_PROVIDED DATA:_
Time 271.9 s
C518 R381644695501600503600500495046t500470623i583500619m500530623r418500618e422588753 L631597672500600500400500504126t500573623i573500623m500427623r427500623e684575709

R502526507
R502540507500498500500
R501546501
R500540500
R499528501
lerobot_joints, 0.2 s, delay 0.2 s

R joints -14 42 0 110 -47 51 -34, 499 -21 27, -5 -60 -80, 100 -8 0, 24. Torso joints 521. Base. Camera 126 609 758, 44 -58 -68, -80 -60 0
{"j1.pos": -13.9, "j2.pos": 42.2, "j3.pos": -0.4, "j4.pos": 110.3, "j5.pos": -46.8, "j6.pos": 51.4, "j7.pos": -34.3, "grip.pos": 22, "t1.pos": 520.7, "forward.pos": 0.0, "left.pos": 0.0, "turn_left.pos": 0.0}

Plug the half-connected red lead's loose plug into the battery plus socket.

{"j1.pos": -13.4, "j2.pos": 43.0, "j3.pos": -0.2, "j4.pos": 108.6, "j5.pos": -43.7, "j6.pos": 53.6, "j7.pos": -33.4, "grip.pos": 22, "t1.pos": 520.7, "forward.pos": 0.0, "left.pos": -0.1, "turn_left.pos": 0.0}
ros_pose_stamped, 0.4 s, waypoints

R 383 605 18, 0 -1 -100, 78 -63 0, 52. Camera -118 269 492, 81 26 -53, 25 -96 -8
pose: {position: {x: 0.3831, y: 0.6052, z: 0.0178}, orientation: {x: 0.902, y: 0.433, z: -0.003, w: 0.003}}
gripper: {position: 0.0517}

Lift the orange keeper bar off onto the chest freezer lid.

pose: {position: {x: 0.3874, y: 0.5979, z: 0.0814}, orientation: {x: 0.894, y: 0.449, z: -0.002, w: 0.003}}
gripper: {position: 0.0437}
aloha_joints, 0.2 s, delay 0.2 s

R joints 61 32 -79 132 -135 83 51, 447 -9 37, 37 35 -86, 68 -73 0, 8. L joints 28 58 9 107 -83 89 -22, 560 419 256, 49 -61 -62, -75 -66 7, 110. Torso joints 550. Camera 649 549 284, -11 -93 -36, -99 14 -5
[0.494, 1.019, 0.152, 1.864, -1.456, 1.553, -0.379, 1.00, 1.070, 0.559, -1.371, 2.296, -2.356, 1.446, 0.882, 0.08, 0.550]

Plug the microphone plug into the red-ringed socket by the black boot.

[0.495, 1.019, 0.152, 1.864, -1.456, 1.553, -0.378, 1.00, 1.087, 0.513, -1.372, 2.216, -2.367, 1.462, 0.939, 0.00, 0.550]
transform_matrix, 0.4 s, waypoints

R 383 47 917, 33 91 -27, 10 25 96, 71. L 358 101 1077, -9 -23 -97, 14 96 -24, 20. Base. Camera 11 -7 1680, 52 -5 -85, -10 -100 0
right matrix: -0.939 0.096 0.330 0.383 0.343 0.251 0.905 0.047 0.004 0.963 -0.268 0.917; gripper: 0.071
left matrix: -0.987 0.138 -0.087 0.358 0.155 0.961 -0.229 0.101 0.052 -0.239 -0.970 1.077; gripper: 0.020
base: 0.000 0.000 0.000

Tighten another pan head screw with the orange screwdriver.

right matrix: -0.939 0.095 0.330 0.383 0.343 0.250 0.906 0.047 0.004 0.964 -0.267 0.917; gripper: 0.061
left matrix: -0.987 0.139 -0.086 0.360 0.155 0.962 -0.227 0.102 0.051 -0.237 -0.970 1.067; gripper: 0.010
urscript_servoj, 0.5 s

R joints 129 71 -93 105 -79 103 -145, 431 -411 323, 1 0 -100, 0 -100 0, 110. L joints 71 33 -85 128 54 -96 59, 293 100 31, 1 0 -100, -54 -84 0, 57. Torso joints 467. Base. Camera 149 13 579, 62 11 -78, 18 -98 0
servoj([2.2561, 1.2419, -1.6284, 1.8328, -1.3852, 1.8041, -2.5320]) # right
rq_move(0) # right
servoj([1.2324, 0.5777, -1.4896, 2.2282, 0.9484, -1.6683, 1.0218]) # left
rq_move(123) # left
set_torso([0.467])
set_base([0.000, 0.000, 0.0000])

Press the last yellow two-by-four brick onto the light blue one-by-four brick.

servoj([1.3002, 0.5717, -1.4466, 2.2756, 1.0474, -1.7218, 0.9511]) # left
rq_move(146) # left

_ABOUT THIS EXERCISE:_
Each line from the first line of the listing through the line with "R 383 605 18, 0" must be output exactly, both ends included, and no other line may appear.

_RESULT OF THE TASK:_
Time 271.9 s
C518 R381644695501600503600500495046t500470623i583500619m500530623r418500618e422588753 L631597672500600500400500504126t500573623i573500623m500427623r427500623e684575709

R502526507
R502540507500498500500
R501546501
R500540500
R499528501
lerobot_joints, 0.2 s, delay 0.2 s

R joints -14 42 0 110 -47 51 -34, 499 -21 27, -5 -60 -80, 100 -8 0, 24. Torso joints 521. Base. Camera 126 609 758, 44 -58 -68, -80 -60 0
{"j1.pos": -13.9, "j2.pos": 42.2, "j3.pos": -0.4, "j4.pos": 110.3, "j5.pos": -46.8, "j6.pos": 51.4, "j7.pos": -34.3, "grip.pos": 22, "t1.pos": 520.7, "forward.pos": 0.0, "left.pos": 0.0, "turn_left.pos": 0.0}

Plug the half-connected red lead's loose plug into the battery plus socket.

{"j1.pos": -13.4, "j2.pos": 43.0, "j3.pos": -0.2, "j4.pos": 108.6, "j5.pos": -43.7, "j6.pos": 53.6, "j7.pos": -33.4, "grip.pos": 22, "t1.pos": 520.7, "forward.pos": 0.0, "left.pos": -0.1, "turn_left.pos": 0.0}
ros_pose_stamped, 0.4 s, waypoints

R 383 605 18, 0 -1 -100, 78 -63 0, 52. Camera -118 269 492, 81 26 -53, 25 -96 -8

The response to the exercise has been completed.